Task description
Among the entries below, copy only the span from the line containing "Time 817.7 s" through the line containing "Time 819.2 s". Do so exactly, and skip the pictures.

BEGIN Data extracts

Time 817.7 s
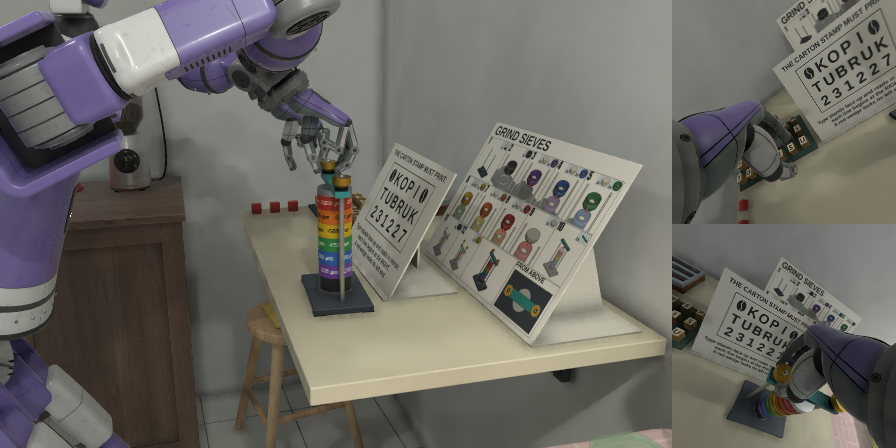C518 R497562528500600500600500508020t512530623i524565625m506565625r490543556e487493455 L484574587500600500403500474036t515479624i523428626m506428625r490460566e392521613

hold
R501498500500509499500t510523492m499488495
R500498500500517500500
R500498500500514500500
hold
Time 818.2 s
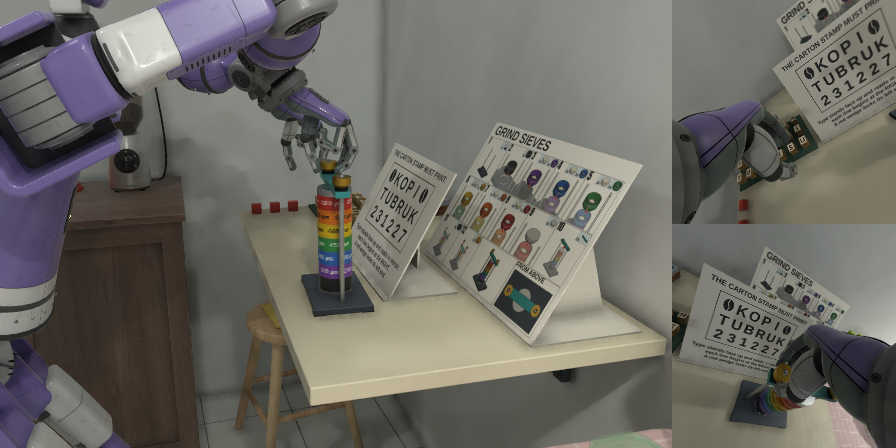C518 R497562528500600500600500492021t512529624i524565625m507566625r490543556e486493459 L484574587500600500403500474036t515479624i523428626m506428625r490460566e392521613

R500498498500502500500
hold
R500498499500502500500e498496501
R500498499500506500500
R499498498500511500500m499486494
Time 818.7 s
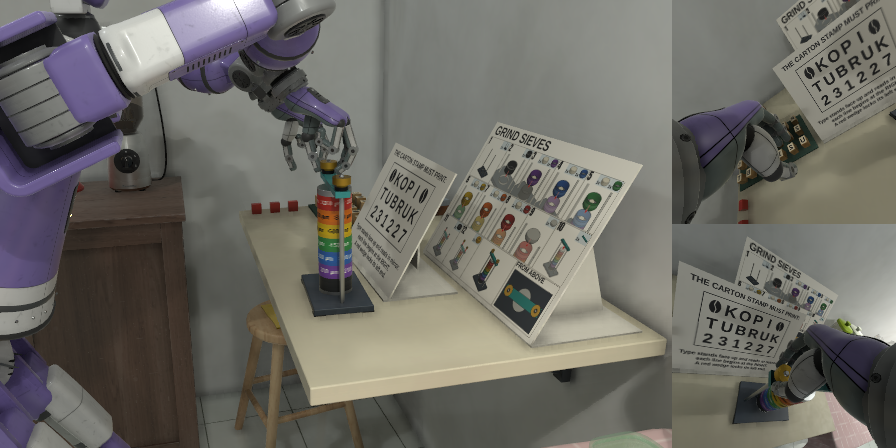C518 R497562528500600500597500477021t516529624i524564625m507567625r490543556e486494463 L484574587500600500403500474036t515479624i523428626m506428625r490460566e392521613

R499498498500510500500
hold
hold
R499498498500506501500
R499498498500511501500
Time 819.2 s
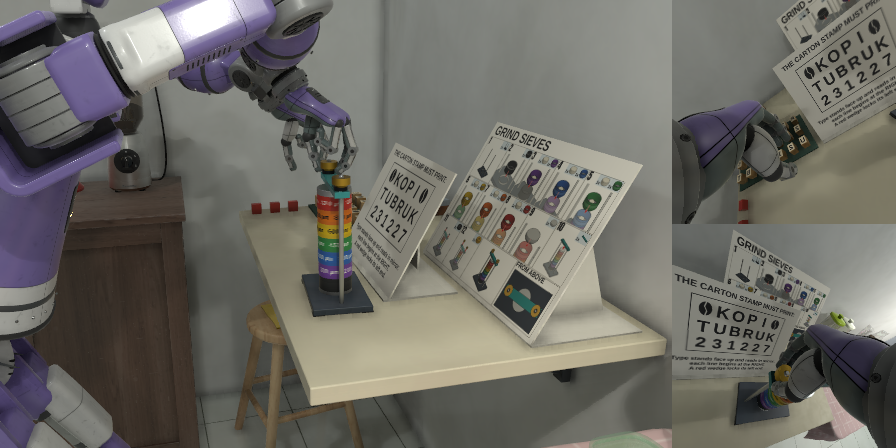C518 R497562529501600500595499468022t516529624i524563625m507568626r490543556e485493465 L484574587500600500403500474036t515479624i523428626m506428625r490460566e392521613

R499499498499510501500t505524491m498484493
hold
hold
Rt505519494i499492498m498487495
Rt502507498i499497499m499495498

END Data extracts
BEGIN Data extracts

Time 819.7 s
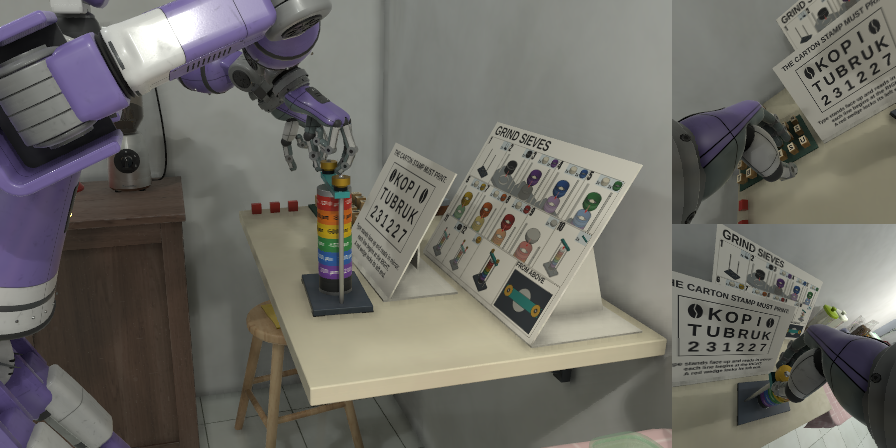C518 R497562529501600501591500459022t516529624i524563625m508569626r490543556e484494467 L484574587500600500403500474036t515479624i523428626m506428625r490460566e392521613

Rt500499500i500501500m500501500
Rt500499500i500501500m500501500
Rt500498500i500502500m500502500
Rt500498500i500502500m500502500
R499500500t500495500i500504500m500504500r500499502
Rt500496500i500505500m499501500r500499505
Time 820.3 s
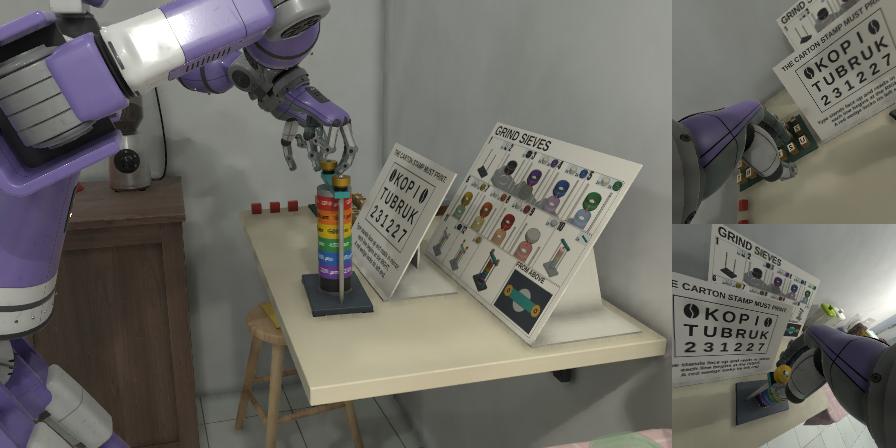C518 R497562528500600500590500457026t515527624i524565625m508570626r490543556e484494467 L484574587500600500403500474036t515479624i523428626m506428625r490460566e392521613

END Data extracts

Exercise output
Time 817.7 s
C518 R497562528500600500600500508020t512530623i524565625m506565625r490543556e487493455 L484574587500600500403500474036t515479624i523428626m506428625r490460566e392521613

hold
R501498500500509499500t510523492m499488495
R500498500500517500500
R500498500500514500500
hold
Time 818.2 s
C518 R497562528500600500600500492021t512529624i524565625m507566625r490543556e486493459 L484574587500600500403500474036t515479624i523428626m506428625r490460566e392521613

R500498498500502500500
hold
R500498499500502500500e498496501
R500498499500506500500
R499498498500511500500m499486494
Time 818.7 s
C518 R497562528500600500597500477021t516529624i524564625m507567625r490543556e486494463 L484574587500600500403500474036t515479624i523428626m506428625r490460566e392521613

R499498498500510500500
hold
hold
R499498498500506501500
R499498498500511501500
Time 819.2 s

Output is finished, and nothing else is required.